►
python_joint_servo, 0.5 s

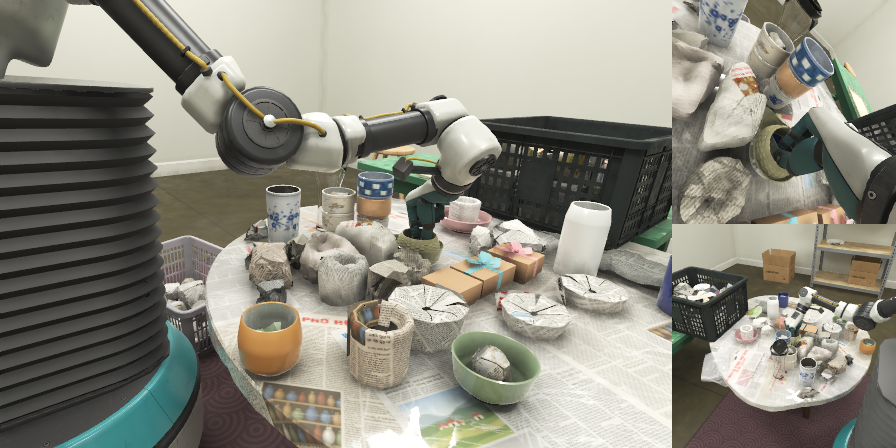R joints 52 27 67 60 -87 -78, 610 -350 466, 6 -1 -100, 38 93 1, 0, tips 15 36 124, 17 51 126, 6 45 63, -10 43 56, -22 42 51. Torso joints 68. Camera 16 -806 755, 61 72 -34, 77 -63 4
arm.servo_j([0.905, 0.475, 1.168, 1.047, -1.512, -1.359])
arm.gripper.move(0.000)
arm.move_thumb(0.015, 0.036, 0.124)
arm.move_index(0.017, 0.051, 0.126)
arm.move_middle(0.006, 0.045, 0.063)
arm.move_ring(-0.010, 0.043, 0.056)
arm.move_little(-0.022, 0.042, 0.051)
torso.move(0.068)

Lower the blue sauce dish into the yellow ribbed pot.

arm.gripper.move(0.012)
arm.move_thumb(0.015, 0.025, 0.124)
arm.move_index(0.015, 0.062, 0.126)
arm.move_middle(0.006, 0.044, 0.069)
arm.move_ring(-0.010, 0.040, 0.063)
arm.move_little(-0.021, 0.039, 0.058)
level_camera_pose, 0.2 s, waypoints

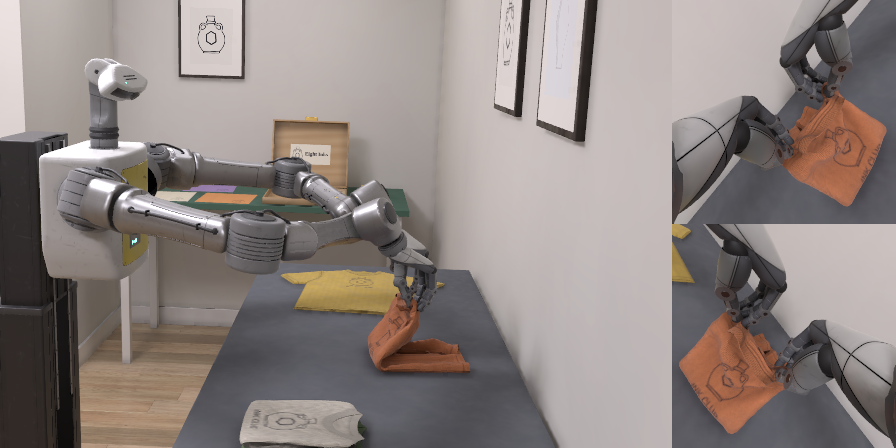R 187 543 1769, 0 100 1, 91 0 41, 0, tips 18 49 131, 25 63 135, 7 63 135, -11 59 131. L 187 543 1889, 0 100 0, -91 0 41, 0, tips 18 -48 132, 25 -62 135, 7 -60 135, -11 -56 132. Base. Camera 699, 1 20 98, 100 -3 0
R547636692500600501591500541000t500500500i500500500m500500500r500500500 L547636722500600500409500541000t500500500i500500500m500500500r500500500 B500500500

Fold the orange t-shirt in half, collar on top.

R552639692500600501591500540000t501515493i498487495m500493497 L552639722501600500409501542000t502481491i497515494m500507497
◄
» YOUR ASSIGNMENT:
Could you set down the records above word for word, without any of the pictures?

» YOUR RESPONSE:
python_joint_servo, 0.5 s

R joints 52 27 67 60 -87 -78, 610 -350 466, 6 -1 -100, 38 93 1, 0, tips 15 36 124, 17 51 126, 6 45 63, -10 43 56, -22 42 51. Torso joints 68. Camera 16 -806 755, 61 72 -34, 77 -63 4
arm.servo_j([0.905, 0.475, 1.168, 1.047, -1.512, -1.359])
arm.gripper.move(0.000)
arm.move_thumb(0.015, 0.036, 0.124)
arm.move_index(0.017, 0.051, 0.126)
arm.move_middle(0.006, 0.045, 0.063)
arm.move_ring(-0.010, 0.043, 0.056)
arm.move_little(-0.022, 0.042, 0.051)
torso.move(0.068)

Lower the blue sauce dish into the yellow ribbed pot.

arm.gripper.move(0.012)
arm.move_thumb(0.015, 0.025, 0.124)
arm.move_index(0.015, 0.062, 0.126)
arm.move_middle(0.006, 0.044, 0.069)
arm.move_ring(-0.010, 0.040, 0.063)
arm.move_little(-0.021, 0.039, 0.058)
level_camera_pose, 0.2 s, waypoints

R 187 543 1769, 0 100 1, 91 0 41, 0, tips 18 49 131, 25 63 135, 7 63 135, -11 59 131. L 187 543 1889, 0 100 0, -91 0 41, 0, tips 18 -48 132, 25 -62 135, 7 -60 135, -11 -56 132. Base. Camera 699, 1 20 98, 100 -3 0
R547636692500600501591500541000t500500500i500500500m500500500r500500500 L547636722500600500409500541000t500500500i500500500m500500500r500500500 B500500500

Fold the orange t-shirt in half, collar on top.

R552639692500600501591500540000t501515493i498487495m500493497 L552639722501600500409501542000t502481491i497515494m500507497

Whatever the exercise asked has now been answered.